Scaling up AI/ML for cellular radio access
We are at the beginning of a revolution in cellular networks as AI/ML solutions for the air interface are poised to come to our phones and networks with the advent of 5G-Advanced. Nokia’s research results demonstrate substantial performance gains in terms of throughput (up to 30%), signaling overhead reduction (more than 30% reduction with the same performance), and other KPIs like energy efficiency, as explained in our previous blog. The technology revolution is real, but how do we get there in practice? Pure technology aside, the key to success is to develop solutions that are both economically and technically feasible to scale. In this blog, we will outline what it will take to succeed.
Figure 1. One-sided and two-sided AI/ML solutions in the mobile network air interface
AI/ML solutions for the air-interface can be categorized as shown in Figure 1. One-sided solutions assume the ML algorithm for a given feature is deployed at either the device side or the network side as, for example, in the beam prediction and positioning enhancement use cases. Two-sided solutions assume the ML algorithm is deployed in two parts and run jointly at both the device and network sides as, for example, in the device channel feedback ML-based compression use case. In this case, the device’s ML algorithm part compresses the channel state information (CSI) and the network’s ML algorithm part decompresses it to retrieve the CSI.
In order to ensure that different vendors’ ML implementations and algorithms for networks and devices work well together in all scenarios, standardization is required. Thus, Nokia is driving the work on a holistic standardized framework for 5G-Advanced in 3GPP, addressing both one-sided and two-sided solutions with control-plane signaling between the network and the device for the correct and controllable operation of the AI/ML solutions. This framework can be applied to any use case in the air interface and will be the foundation for the next generations of the AI-native air interface in 6G.
Specifically, lifecycle management (LCM) procedures will be introduced, addressing the different phases and requirements needed to enable an interoperable MLOps automation level in the radio – let’s call it Radio MLOps. This Radio MLOps should include procedures for data collection, development and testing, deployment, and operation and monitoring of ML solutions, as illustrated in Figure 2. Some of the procedures, like deployment, are mostly specific to the implementation. The framework provides device vendors, network vendors, and operators with the required tools for deploying and operating ML solutions in radio at scale — meaning hundreds and thousands of devices per cell with guaranteed interoperability.
The different stages in this figure also indicate one of the key benefits of ML and data-driven solutions, which is the possibility of continual improvement of the underlying ML model based on data and monitoring. This will ensure it can adapt to a changing environment or conditions.
Figure 2. Standardized elements of Radio MLOps enable AI at scale in the air interface
To make this work, data needs to be collected for training, for inference, and for performance monitoring. The framework needs to ensure that operators have control about how, what, when, and for which use cases data is collected, in compliance with local data and privacy regulations and reflecting our Nokia vision on Responsible AI. The challenge, mainly for training data, is to do this is in a scalable and interoperable way, so that different parties get the data needed in a controlled and efficient manner. To this end, the following principles should be followed for training data collection procedures:
Ensure user security and privacy
Make data accessible by the subscribed parties
Operator needs to be aware of and control data collection
Minimize additional air-interface traffic
Design for extensibility and future evolution.

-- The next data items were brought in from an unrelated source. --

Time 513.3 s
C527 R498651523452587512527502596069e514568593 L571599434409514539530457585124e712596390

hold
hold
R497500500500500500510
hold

One of the challenges of ML solutions in the radio compared to non-ML solutions are testability and performance requirements. How to ensure that solutions with ML components behave as intended in all circumstances and scenarios? Fallback mechanisms with a minimum guaranteed performance can be one option, especially if the ML solution is employed for high performance premium services or devices. Solutions without a (legacy) fallback, however, will need to fulfill the strongest requirements as well.
Consequently, Nokia believes that both pre- and post-deployment performance validation mechanisms are required. The ML solutions are tested and validated as part of the usual ML algorithm development process, based on 3GPP minimum requirement and test specifications. This could also include requirements for delay budgets for activation, deactivation and switching of ML functionalities to ensure robust operation of the LCM procedures.

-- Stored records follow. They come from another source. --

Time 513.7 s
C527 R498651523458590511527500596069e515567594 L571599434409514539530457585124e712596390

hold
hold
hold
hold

After the ML solutions are deployed in the devices and/or the network nodes, in-field, post-deployment monitoring and validation mechanisms are used to ensure reliable operations in real network deployments. Performance monitoring of ML functionalities is also needed to ensure robust operation in the field. It will be triggered whenever a performance degradation is detected, for example, because of data drift due to changing radio environments. The measured KPIs are use-case-specific and are collected along the already specified performance KPIs for existing non-ML solutions.
Going from ML-enabled to AI-native
MLOps enables organizations to develop, deploy and maintain machine learning models at scale and with greater efficiency. Additionally, AI/ML-based solutions have the potential to further extend the boundaries of performance of the air interface. We have outlined what it takes to deploy AI/ML solutions in the air interface at scale – a scalable and inter-operable AI/ML framework, future-proof, and ready for additional use cases in 6G and beyond. To this end, the standardization work in 5G-Advanced on ML enablers will pave the way for AI-native 6G, where AI and ML are considered from the start as key design principles of the system.